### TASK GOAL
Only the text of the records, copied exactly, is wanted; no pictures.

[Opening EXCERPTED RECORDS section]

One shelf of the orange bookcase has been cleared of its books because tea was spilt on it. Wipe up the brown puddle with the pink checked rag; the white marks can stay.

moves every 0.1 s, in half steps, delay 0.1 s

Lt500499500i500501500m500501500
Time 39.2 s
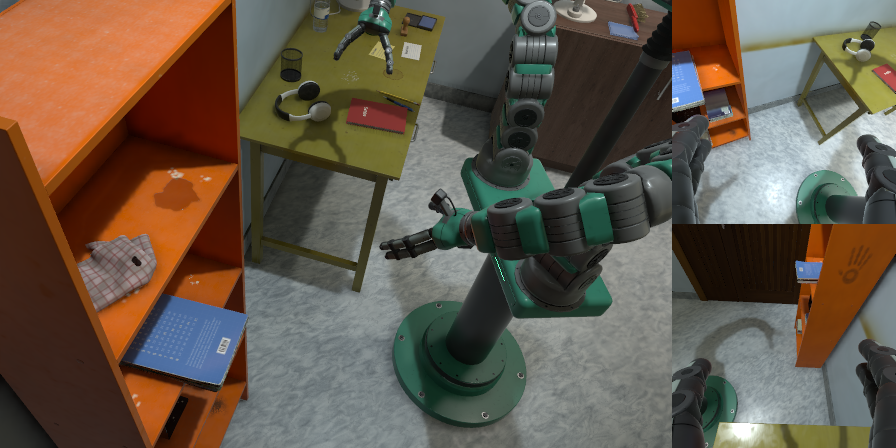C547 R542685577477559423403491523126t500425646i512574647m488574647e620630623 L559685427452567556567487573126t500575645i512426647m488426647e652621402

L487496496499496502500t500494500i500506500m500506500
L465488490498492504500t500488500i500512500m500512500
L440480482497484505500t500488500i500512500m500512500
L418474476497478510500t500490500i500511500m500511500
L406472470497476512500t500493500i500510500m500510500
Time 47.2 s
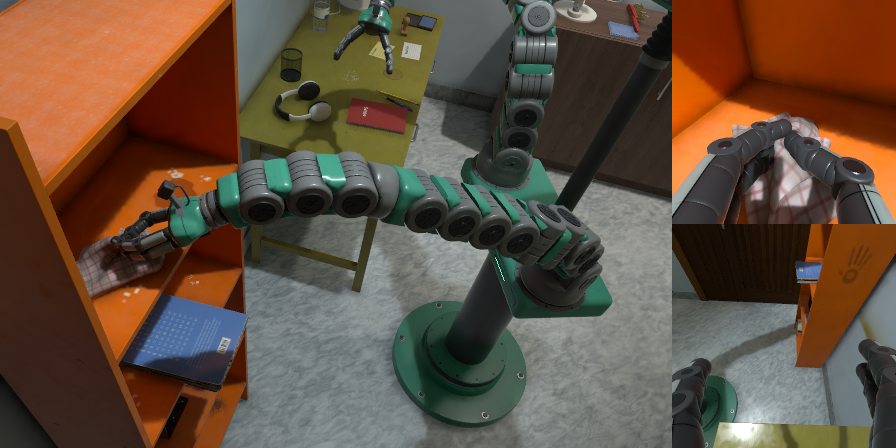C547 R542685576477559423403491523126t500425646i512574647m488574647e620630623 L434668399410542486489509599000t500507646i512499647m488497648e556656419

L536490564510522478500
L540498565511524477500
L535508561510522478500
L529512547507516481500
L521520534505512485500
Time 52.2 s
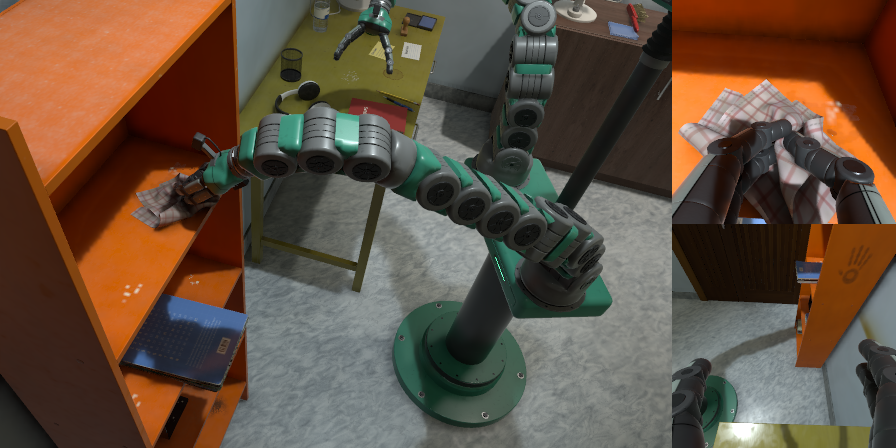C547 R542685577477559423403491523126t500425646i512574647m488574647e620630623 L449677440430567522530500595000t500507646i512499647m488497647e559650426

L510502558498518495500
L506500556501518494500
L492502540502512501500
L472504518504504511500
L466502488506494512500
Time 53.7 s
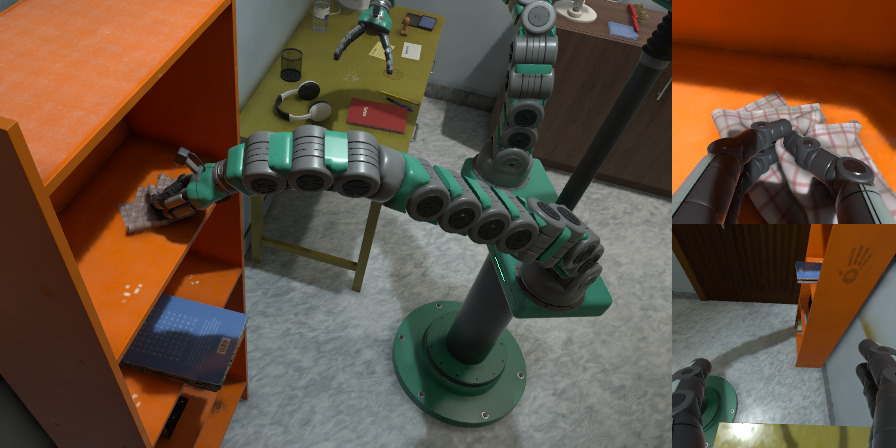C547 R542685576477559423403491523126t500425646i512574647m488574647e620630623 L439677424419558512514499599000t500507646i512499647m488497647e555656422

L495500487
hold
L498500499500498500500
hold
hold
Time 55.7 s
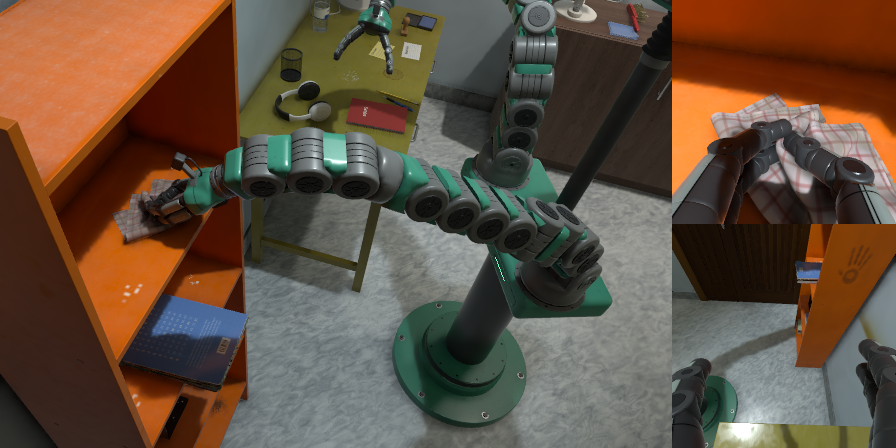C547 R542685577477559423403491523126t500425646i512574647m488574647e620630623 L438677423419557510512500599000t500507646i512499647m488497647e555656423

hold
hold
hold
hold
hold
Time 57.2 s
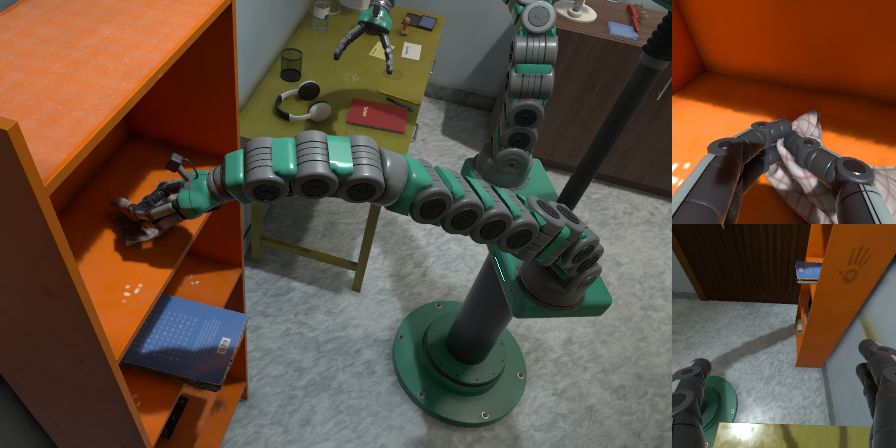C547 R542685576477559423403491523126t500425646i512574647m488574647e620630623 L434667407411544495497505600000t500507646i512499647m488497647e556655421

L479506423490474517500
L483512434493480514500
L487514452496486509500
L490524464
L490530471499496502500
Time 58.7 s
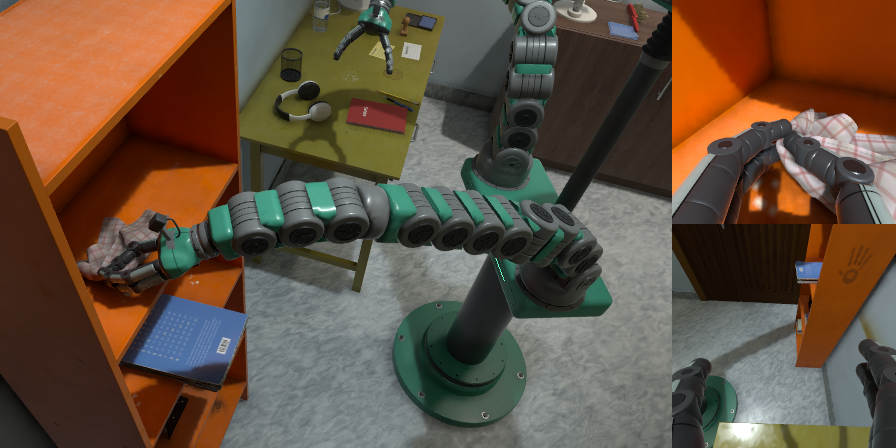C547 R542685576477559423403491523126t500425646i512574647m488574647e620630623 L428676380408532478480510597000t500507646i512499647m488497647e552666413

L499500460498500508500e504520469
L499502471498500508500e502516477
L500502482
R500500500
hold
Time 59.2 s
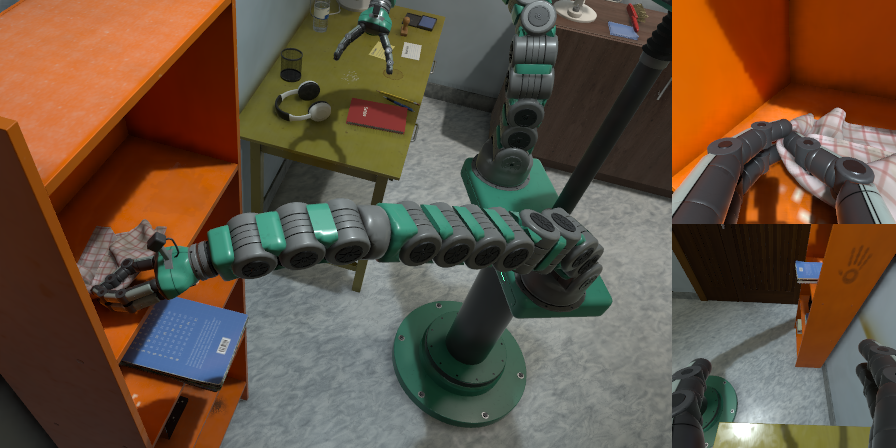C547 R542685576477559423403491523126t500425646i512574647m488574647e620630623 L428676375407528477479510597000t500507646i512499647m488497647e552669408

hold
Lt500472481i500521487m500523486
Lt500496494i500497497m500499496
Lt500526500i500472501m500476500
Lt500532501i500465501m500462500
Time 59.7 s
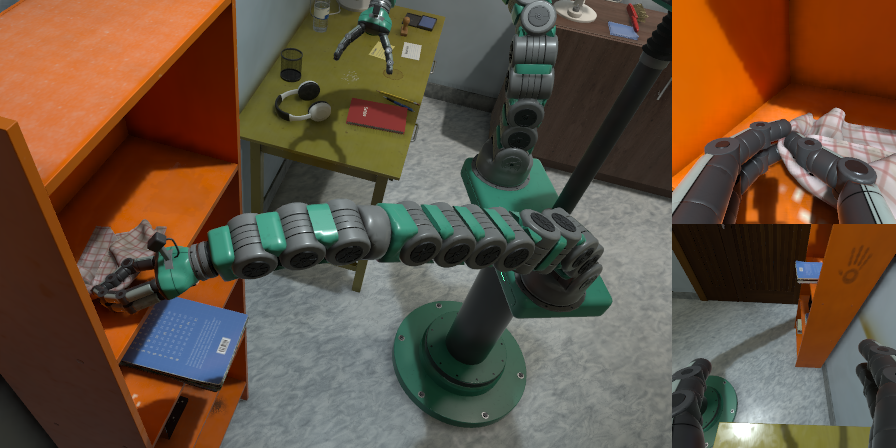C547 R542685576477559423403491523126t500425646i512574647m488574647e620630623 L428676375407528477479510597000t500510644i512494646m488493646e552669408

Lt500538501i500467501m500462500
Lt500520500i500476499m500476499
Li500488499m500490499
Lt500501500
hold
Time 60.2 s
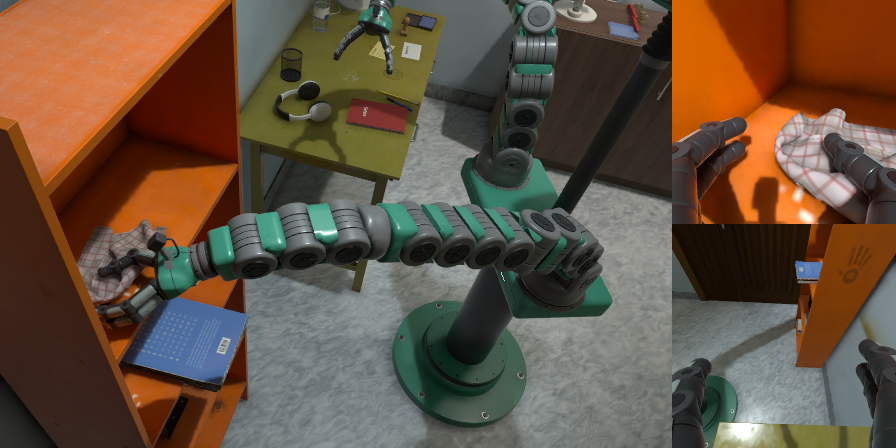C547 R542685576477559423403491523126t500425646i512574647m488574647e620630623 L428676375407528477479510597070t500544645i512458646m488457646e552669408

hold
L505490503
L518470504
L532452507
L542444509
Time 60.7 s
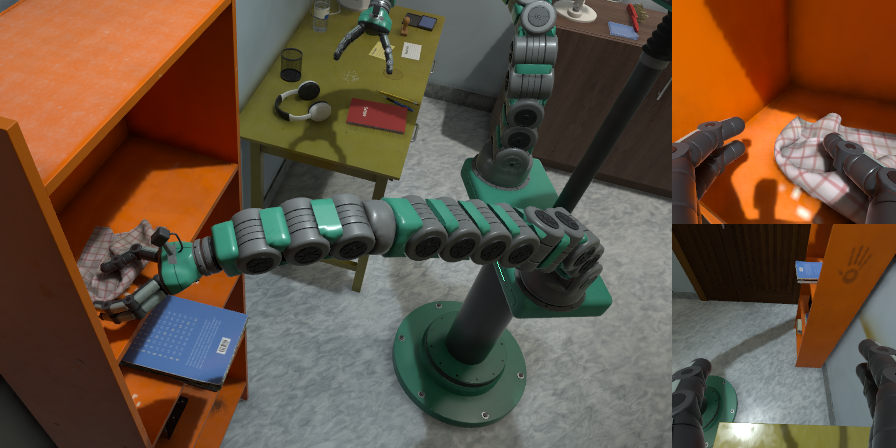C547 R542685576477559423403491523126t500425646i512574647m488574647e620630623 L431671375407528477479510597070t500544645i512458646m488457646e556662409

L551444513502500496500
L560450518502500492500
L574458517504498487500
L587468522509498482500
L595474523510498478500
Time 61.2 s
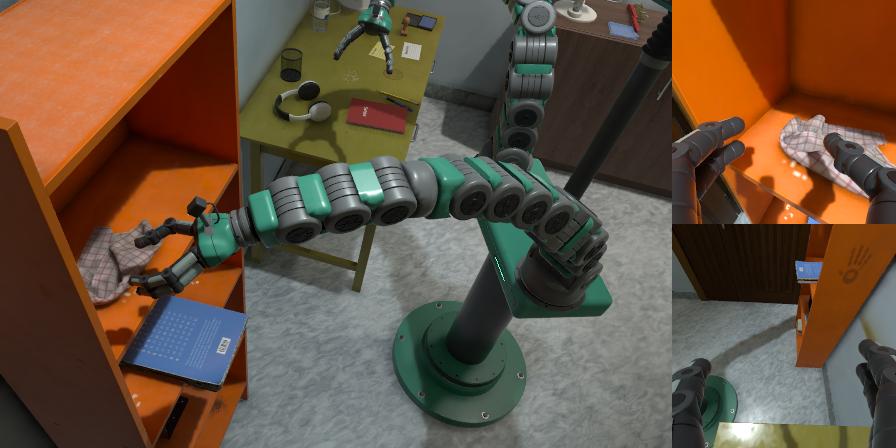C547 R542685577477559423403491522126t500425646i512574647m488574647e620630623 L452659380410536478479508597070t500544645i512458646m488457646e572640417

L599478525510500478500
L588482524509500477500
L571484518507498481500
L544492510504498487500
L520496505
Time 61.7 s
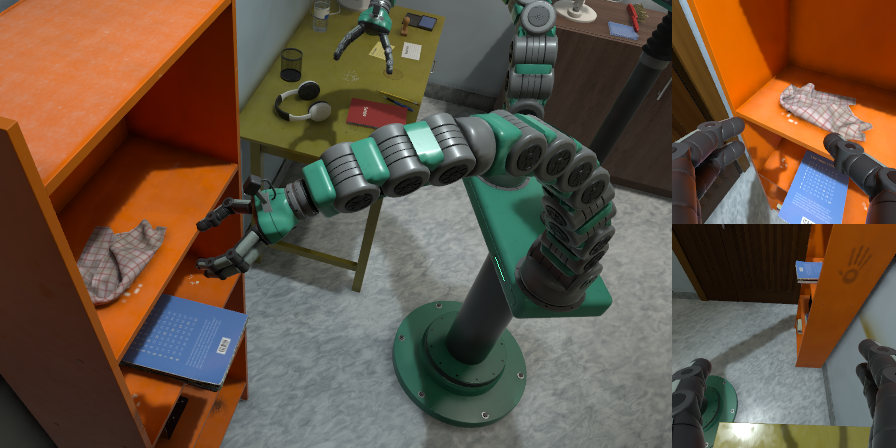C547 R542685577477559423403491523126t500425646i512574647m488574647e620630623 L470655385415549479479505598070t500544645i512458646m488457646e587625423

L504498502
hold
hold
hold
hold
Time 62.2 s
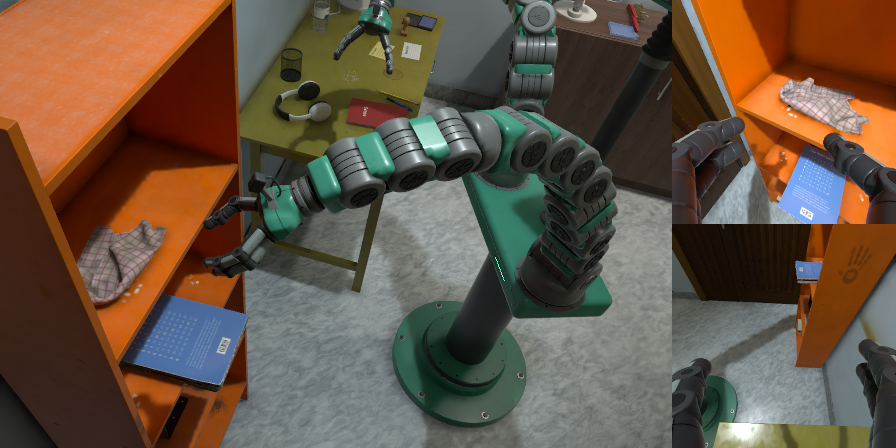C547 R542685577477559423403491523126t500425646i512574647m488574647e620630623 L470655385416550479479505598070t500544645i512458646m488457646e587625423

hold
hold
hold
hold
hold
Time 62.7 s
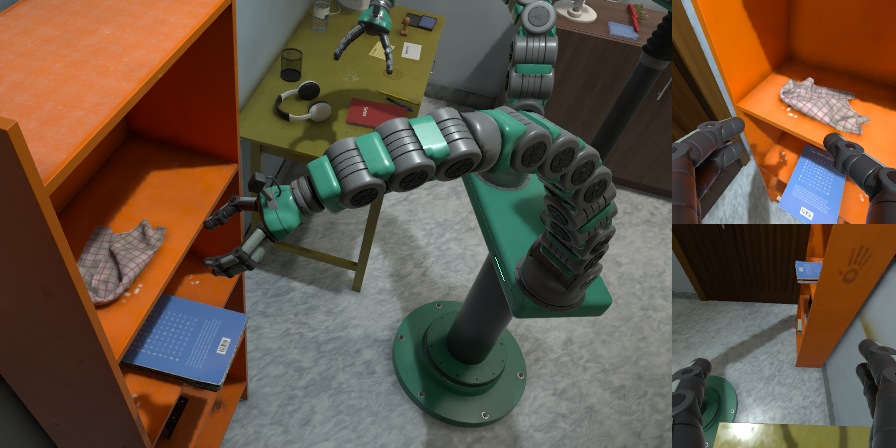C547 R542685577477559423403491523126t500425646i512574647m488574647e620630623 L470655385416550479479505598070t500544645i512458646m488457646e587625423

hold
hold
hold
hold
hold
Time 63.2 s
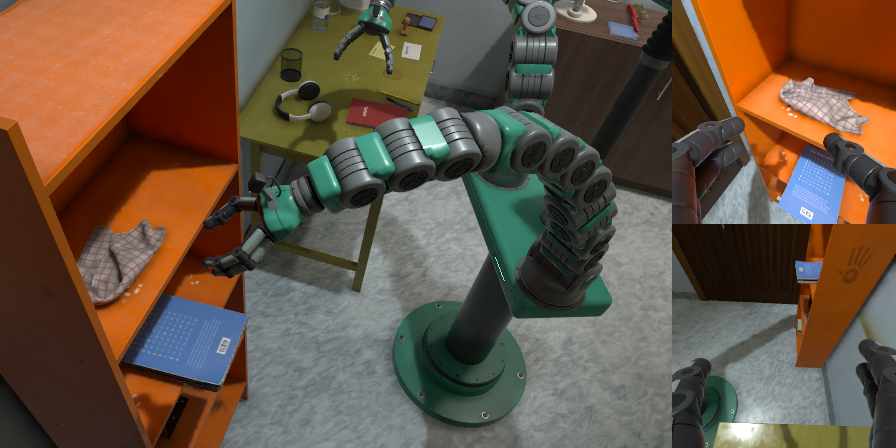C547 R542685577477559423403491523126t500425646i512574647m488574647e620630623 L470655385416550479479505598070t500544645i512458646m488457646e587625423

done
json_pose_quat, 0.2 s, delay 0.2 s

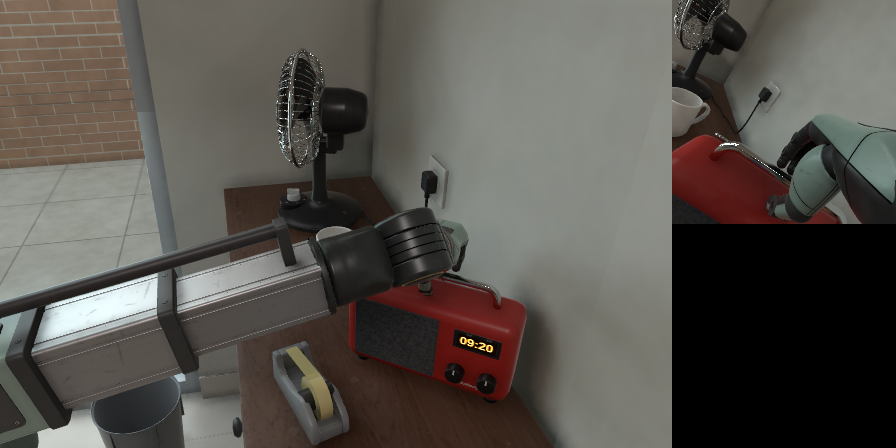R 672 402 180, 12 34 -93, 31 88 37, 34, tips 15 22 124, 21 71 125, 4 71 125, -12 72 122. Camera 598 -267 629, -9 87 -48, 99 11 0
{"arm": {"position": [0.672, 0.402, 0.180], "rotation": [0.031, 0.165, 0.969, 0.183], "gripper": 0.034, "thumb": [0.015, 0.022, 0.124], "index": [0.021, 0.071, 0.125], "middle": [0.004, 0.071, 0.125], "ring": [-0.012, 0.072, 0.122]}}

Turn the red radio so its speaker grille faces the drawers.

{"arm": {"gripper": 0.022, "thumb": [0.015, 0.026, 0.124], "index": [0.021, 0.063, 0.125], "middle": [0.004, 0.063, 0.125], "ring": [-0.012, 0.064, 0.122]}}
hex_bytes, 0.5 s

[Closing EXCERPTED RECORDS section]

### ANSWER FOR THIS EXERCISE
One shelf of the orange bookcase has been cleared of its books because tea was spilt on it. Wipe up the brown puddle with the pink checked rag; the white marks can stay.

moves every 0.1 s, in half steps, delay 0.1 s

Lt500499500i500501500m500501500
Time 39.2 s
C547 R542685577477559423403491523126t500425646i512574647m488574647e620630623 L559685427452567556567487573126t500575645i512426647m488426647e652621402

L487496496499496502500t500494500i500506500m500506500
L465488490498492504500t500488500i500512500m500512500
L440480482497484505500t500488500i500512500m500512500
L418474476497478510500t500490500i500511500m500511500
L406472470497476512500t500493500i500510500m500510500
Time 47.2 s
C547 R542685576477559423403491523126t500425646i512574647m488574647e620630623 L434668399410542486489509599000t500507646i512499647m488497648e556656419

L536490564510522478500
L540498565511524477500
L535508561510522478500
L529512547507516481500
L521520534505512485500
Time 52.2 s
C547 R542685577477559423403491523126t500425646i512574647m488574647e620630623 L449677440430567522530500595000t500507646i512499647m488497647e559650426

L510502558498518495500
L506500556501518494500
L492502540502512501500
L472504518504504511500
L466502488506494512500
Time 53.7 s
C547 R542685576477559423403491523126t500425646i512574647m488574647e620630623 L439677424419558512514499599000t500507646i512499647m488497647e555656422

L495500487
hold
L498500499500498500500
hold
hold
Time 55.7 s
C547 R542685577477559423403491523126t500425646i512574647m488574647e620630623 L438677423419557510512500599000t500507646i512499647m488497647e555656423

hold
hold
hold
hold
hold
Time 57.2 s
C547 R542685576477559423403491523126t500425646i512574647m488574647e620630623 L434667407411544495497505600000t500507646i512499647m488497647e556655421

L479506423490474517500
L483512434493480514500
L487514452496486509500
L490524464
L490530471499496502500
Time 58.7 s
C547 R542685576477559423403491523126t500425646i512574647m488574647e620630623 L428676380408532478480510597000t500507646i512499647m488497647e552666413

L499500460498500508500e504520469
L499502471498500508500e502516477
L500502482
R500500500
hold
Time 59.2 s
C547 R542685576477559423403491523126t500425646i512574647m488574647e620630623 L428676375407528477479510597000t500507646i512499647m488497647e552669408

hold
Lt500472481i500521487m500523486
Lt500496494i500497497m500499496
Lt500526500i500472501m500476500
Lt500532501i500465501m500462500
Time 59.7 s
C547 R542685576477559423403491523126t500425646i512574647m488574647e620630623 L428676375407528477479510597000t500510644i512494646m488493646e552669408

Lt500538501i500467501m500462500
Lt500520500i500476499m500476499
Li500488499m500490499
Lt500501500
hold
Time 60.2 s
C547 R542685576477559423403491523126t500425646i512574647m488574647e620630623 L428676375407528477479510597070t500544645i512458646m488457646e552669408

hold
L505490503
L518470504
L532452507
L542444509
Time 60.7 s
C547 R542685576477559423403491523126t500425646i512574647m488574647e620630623 L431671375407528477479510597070t500544645i512458646m488457646e556662409

L551444513502500496500
L560450518502500492500
L574458517504498487500
L587468522509498482500
L595474523510498478500
Time 61.2 s
C547 R542685577477559423403491522126t500425646i512574647m488574647e620630623 L452659380410536478479508597070t500544645i512458646m488457646e572640417

L599478525510500478500
L588482524509500477500
L571484518507498481500
L544492510504498487500
L520496505
Time 61.7 s
C547 R542685577477559423403491523126t500425646i512574647m488574647e620630623 L470655385415549479479505598070t500544645i512458646m488457646e587625423

L504498502
hold
hold
hold
hold
Time 62.2 s
C547 R542685577477559423403491523126t500425646i512574647m488574647e620630623 L470655385416550479479505598070t500544645i512458646m488457646e587625423

hold
hold
hold
hold
hold
Time 62.7 s
C547 R542685577477559423403491523126t500425646i512574647m488574647e620630623 L470655385416550479479505598070t500544645i512458646m488457646e587625423

hold
hold
hold
hold
hold
Time 63.2 s
C547 R542685577477559423403491523126t500425646i512574647m488574647e620630623 L470655385416550479479505598070t500544645i512458646m488457646e587625423

done
json_pose_quat, 0.2 s, delay 0.2 s

R 672 402 180, 12 34 -93, 31 88 37, 34, tips 15 22 124, 21 71 125, 4 71 125, -12 72 122. Camera 598 -267 629, -9 87 -48, 99 11 0
{"arm": {"position": [0.672, 0.402, 0.180], "rotation": [0.031, 0.165, 0.969, 0.183], "gripper": 0.034, "thumb": [0.015, 0.022, 0.124], "index": [0.021, 0.071, 0.125], "middle": [0.004, 0.071, 0.125], "ring": [-0.012, 0.072, 0.122]}}

Turn the red radio so its speaker grille faces the drawers.

{"arm": {"gripper": 0.022, "thumb": [0.015, 0.026, 0.124], "index": [0.021, 0.063, 0.125], "middle": [0.004, 0.063, 0.125], "ring": [-0.012, 0.064, 0.122]}}
hex_bytes, 0.5 s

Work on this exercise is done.